Emily stood at Beverly’s door, eyes on Kirk
returning from the driveway end of the cottage. “Car gone?” she
asked him.

“It’s there,” he said, slipping the key into
the door. “Should’ve left for work by now.”

Emily grimaced. “I don’t think she’s going
to like me wearing her coat.”

“And I don’t think she’s going to like who’s
wearing it,” he said as he opened the door. “Lisa’s bark is worse
than her bite, so don’t pay any attention to what she says.”

They went inside and Emily said, “Where are
they?”

Kirk looked to the hallway and its closed
doors. “Probably napping,” he said on his way to the kitchen.
Thinking he had been right, his mother loaded on his father’s
birthday, passed-out in her bedroom. And Lisa, he guessed, could
have taken the night off from Korky’s. Maybe in his old room,
sleeping off the bottle she and Beverly had shared.

Emily took off Lisa’s cashmere coat and
dropped it on the recliner. “Nice and toasty in here,” she said,
unbuttoning the top buttons of her shop uniform.

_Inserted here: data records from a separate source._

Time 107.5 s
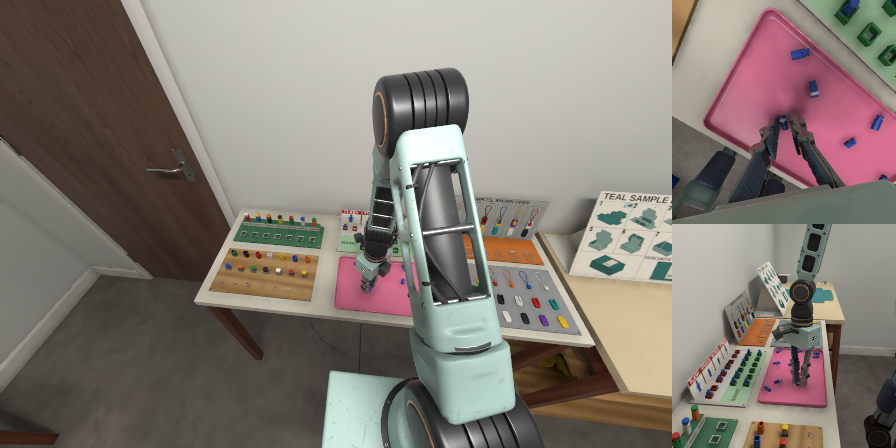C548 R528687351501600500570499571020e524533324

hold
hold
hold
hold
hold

Emily joined Kirk in the kitchen as he
closed the door to the empty oven. He went to the refrigerator,
opened it and saw the meatloaf, uncooked.

“Figures,” he said. “Looks like it’ll be ham
and cheese sandwiches.”

“Must be Judgment Day,” Frank said, “the
dead have risen.”

Kirk and Emily looked over at him: his hair
dark, dressed in Kirk’s clothes, two-day growth of beard, silenced
Russian pistol in hand. Frank saying, “Can’t wait to hear how
you’ve come back to life.”

Behind the refrigerator door Kirk’s hand lay
on its top, eyes on what he perceived to be his reflection. Kirk
lifted his hand off the door and it swung against him. He touched
his own two-day growth, half-expecting to feel the bandaged gauze
that covered Frank’s cheek.

Emily stood stunned by the resemblance.

Frank looked at her bruised face. “Two of
you been having a spat?” Then eyeing Emily’s outfit, “Smart move,”
he said, “dumping the acting career for the auto-repair
business.”

From behind the refrigerator door Kirk swung
a hand out and Staub’s Colt flashed fire.

• • •

Hicks heard the single shot and drew his
.38. He tried the locked door, then broke it open with one kick
beneath the knob. Pivoting away he backed against the wall.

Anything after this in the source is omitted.